To make the white sauce, melt butter in a saucepan. Add flour and stir with a whisk for a couple of minutes. Gradually add milk and continuing whisking to form a smooth paste. Continue stirring over low heat until thickened then stir in cheese. Season to taste.

Cook enough pasta to serve your family (double if you want to freeze a pasta bake). Stir the sauce through the pasta and spoon into a baking dish. Top with cheese sauce and bake at 180 C to warm.

Failsafe Chow Mein
1 family serve

canola oil
500g beef mince
2 cloves garlic
1 leek, finely chopped
1 celery, diced
1/8 white cabbage, finely chopped
2 C rice vermicelli, broken into short lengths
1 C swede, boiled and pureed
1 C chicken stock (home made)
1 C beans, cut into short lengths

In a wok or large frypan, heat the oil over high heat and fry the beef until browned. Remove from the pan and set aside.

Add a bit more oil and fry the garlic, leek and celery. Add the remaining ingredients and the cooked beef and cook a few minutes until the noodles and beans are cooked.

Serve on rice.

Failsafe Chicken Balls
These freeze well uncooked, ready for an instant meal for the kids. My 8 month old loves these and eats as many as we will give her.

Canola oil
1 leek, finely chopped
2 cloves garlic, finely chopped
4 brussel sprouts, finely chopped
1/2 swede, boiled and pureed
500g chicken mince
1 egg
1/2 C homemade breadcrumbs

In a frypan over medium heat cook the leek, garlic and sprouts until softened. Remove from the heat and cool. Combine with all the other ingredients in a large bowl and mix, hands is best! Shape into small meat balls. Freeze at this stage if required.

Cook balls in a little oil in a frypan, rotating regularly.

Serve with pear ketchup (recipe on fedup.com.au).

Pear Pikelets

3/4 C self-raising flour
1 egg, beaten
2/3 C milk
1 pear, peeled and grated

Combine flour, egg and most of the milk and mix with a whisk until combined. Stir in the grated pear with a spatula or spoon. You are after a thick dropping consistency. Add the remaining milk as needed.

Cook in a frypan over medium heat in a little butter.

Serve spread with butter and/or golden syrup.

Muesli Bars
This is a failsafe version of my favourite muesli bar recipe. If not failsafe add your favourite dried fruit, nuts and seeds such as pumpkin, sunflower and sesame.

2 C rolled oats
2 C rice bubbles
1/2 C dried pear, chopped into small pieces
1/2 C cashews, chopped
1 tin sweetened condensed milk

Preheat oven to 130 C. Grease and line a slice tin.

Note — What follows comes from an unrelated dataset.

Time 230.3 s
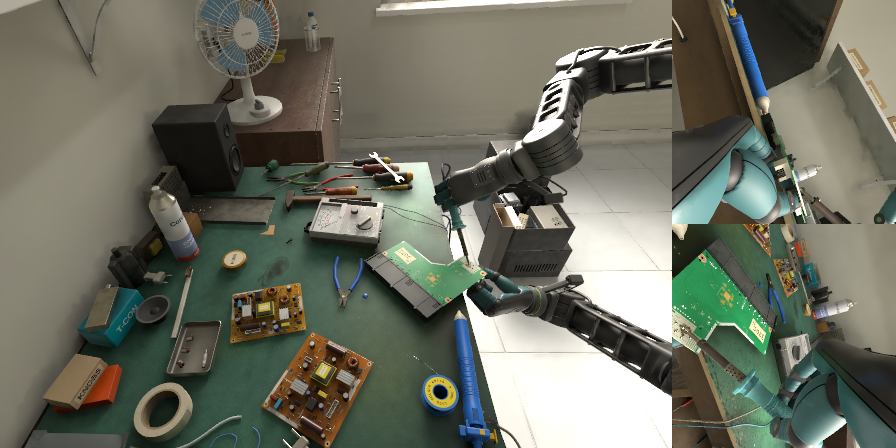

Heat the condensed milk in a saucepan. Pour over the remaining ingredients in a large bowl and mix with a spatula.

Spread mixture into the prepared tin and bake for 45 minutes for soft chewy bars, longer for crispy.

Thursday, March 29, 2012

Homemade Yogurt

I watched an episode of the River Cottage with my 5 year old Molly (when she should have been in bed) and they made yogurt so we decided to give it a go. I always knew you could make your own yogurt but for some reason I didn't think it would be that good... I was wrong. We made a plain sweetened yogurt and it is delicious, the kids devoured bowls of it! They enjoyed it plain and with various additions including lemon curd, pureed mango, passionfruit and jam, I have been sending it in their lunchboxes all week. I am going to have trouble paying a fortune for flavoured yogurt for the kids from now on.
Homemade yogurt
I suggest scaling the recipe to fit whatever thermos you have, mine holds about 900ml so I made a bit less than the recipe below. Most recipes suggest adding powdered milk to make the yogurt thicker, I didn't have any and it still worked but was a pouring yogurt consistency. I drained half my finished yogurt through muslin for a few hours and was left with beautifully thick yogurt, this is what greek yogurt is.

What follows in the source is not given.